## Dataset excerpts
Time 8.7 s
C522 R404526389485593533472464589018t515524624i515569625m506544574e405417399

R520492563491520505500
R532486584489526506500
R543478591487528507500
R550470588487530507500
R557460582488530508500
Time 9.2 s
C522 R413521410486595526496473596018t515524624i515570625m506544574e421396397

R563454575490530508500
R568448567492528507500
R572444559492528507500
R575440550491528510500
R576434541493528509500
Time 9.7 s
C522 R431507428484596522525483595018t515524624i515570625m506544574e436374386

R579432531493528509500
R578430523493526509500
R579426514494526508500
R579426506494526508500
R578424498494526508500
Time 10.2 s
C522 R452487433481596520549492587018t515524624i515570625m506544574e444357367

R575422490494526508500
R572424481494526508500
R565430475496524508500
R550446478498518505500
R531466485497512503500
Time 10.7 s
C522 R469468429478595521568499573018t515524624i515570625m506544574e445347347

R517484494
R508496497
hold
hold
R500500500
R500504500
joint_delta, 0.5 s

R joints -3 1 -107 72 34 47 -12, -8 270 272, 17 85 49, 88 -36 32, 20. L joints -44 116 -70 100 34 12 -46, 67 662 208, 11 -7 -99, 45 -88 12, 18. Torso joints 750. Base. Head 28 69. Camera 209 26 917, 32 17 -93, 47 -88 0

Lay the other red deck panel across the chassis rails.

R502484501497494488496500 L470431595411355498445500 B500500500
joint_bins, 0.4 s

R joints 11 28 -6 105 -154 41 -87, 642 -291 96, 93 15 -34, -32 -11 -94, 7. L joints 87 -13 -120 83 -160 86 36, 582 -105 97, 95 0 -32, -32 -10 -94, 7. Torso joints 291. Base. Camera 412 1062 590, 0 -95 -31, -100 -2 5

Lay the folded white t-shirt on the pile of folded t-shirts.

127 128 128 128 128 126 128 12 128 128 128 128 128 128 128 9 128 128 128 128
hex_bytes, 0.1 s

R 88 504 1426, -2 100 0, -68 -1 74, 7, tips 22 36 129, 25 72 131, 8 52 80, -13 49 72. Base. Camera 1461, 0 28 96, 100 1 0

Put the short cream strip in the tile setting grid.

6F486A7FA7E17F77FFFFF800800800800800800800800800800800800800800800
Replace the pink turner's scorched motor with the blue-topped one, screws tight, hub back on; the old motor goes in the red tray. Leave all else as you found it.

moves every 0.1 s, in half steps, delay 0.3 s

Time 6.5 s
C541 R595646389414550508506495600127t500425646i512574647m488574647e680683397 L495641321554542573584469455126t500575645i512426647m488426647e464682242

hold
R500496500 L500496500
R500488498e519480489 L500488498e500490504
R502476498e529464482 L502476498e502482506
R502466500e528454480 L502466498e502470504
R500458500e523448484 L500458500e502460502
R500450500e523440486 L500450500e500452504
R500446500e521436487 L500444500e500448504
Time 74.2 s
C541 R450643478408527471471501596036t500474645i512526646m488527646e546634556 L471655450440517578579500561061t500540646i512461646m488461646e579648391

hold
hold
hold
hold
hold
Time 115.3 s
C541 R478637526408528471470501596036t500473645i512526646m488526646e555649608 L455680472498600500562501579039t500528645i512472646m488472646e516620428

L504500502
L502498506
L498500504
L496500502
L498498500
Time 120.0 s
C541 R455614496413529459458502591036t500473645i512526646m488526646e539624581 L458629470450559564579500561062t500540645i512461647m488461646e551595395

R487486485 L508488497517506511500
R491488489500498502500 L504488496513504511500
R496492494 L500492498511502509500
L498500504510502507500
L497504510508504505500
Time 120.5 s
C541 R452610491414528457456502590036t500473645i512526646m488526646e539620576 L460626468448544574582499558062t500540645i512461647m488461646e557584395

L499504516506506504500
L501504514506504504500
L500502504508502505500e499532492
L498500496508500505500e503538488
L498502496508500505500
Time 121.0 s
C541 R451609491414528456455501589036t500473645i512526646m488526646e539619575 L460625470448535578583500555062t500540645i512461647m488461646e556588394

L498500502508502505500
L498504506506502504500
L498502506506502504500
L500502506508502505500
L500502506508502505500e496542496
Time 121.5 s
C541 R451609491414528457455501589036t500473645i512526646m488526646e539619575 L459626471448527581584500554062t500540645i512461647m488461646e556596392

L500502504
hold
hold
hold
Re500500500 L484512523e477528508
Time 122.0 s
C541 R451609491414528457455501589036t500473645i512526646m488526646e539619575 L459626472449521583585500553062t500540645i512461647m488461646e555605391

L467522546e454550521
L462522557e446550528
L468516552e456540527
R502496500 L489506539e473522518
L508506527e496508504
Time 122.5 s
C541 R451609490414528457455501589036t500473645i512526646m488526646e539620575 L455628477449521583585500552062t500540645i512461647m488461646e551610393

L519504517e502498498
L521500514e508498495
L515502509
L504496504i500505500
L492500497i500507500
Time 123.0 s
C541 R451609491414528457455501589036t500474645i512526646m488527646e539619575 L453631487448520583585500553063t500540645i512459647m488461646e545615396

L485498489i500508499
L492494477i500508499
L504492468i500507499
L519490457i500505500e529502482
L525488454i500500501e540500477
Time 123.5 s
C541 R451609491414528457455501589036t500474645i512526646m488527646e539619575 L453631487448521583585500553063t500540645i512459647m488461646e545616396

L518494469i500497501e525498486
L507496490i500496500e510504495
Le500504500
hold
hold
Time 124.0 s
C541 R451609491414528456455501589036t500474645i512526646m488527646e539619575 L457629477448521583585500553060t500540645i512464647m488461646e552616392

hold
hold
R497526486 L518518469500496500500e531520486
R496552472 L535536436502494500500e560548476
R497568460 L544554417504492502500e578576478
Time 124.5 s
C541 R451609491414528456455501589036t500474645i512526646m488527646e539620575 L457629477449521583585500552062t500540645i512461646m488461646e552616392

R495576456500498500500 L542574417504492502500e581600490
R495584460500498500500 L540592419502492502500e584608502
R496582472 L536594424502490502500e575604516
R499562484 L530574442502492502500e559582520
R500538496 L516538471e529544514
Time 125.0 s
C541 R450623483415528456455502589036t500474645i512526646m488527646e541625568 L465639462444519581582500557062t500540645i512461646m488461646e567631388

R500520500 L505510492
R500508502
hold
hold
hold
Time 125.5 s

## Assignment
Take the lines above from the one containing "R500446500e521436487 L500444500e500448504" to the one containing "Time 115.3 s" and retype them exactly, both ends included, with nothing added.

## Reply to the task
R500446500e521436487 L500444500e500448504
Time 74.2 s
C541 R450643478408527471471501596036t500474645i512526646m488527646e546634556 L471655450440517578579500561061t500540646i512461646m488461646e579648391

hold
hold
hold
hold
hold
Time 115.3 s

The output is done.